Suite à la privatisation de Boursa Koweït, qui exploite le KSE, en 2016, la Bourse a été mise à niveau en «Marché émergent» par les fournisseurs d’index mondiaux MSCI, FTS Russell et S&P. Il est actuellement dans la troisième phase, un plan de développement du marché ambitieux, en attirant des entreprises familiales locales à énumérer étant l’un des principaux défis à venir.
«La vague d’introduction en bourse qui balaye dans d’autres pays du CCG n’a pas encore décolé sur les marchés du Koweït», note Khalil. «De même, l’activité de l’accord au Koweït est modérée. Des mesures pour inciter la liste des entreprises familiales, la privatisation des actifs de l’État, l’introduction de marchés parallèles et des produits comme les ETF contribueraient au développement du marché. »
La route à venir
Pour la première fois depuis longtemps, le changement est arrivé au Koweït. En modernisant son cadre fiscal et en augmentant l’activité du projet, les autorités démontrent l’engagement à promulguer certains des changements tant attendus que les observateurs ont déclaré que le pays devait s’éloigner de la dépendance pétrolière.

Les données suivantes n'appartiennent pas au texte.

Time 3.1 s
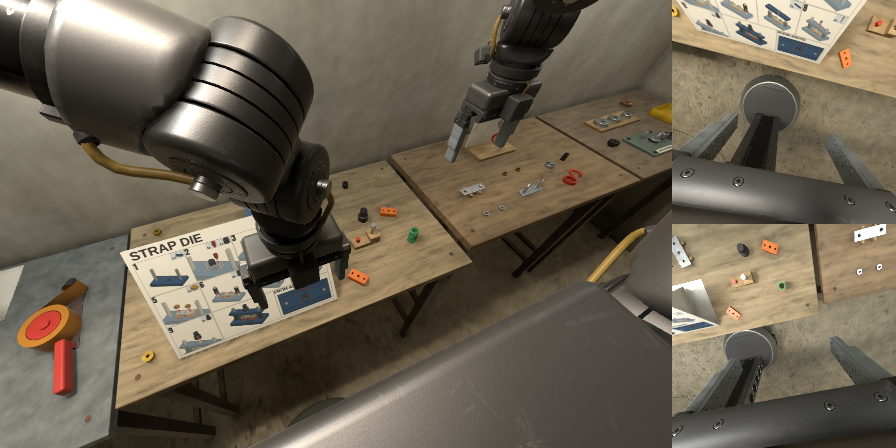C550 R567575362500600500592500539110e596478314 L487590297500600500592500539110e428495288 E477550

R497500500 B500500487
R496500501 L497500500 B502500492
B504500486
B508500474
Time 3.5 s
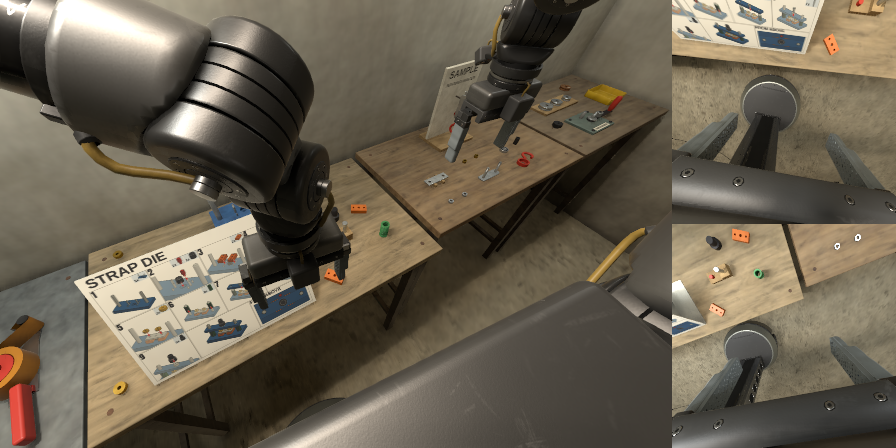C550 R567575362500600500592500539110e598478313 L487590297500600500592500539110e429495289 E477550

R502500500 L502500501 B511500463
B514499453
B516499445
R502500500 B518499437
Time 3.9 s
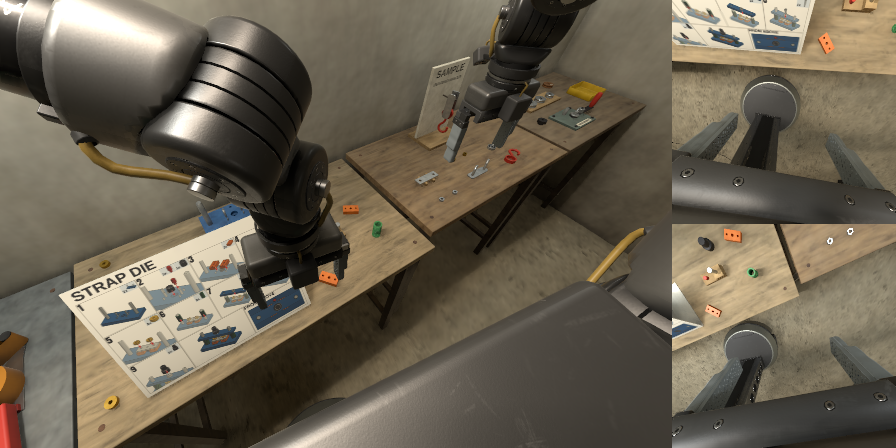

L’enthousiasme concernant les réformes en cours, à son tour, soutient le sentiment des investisseurs de plus en plus positif. Mais il reste beaucoup à faire pour encourager et soutenir la croissance du secteur privé qui facilite la dépendance de l’État à l’égard des revenus des hydrocarbures, d’autant plus que le gouvernement prévoit d’augmenter considérablement la production de pétrole.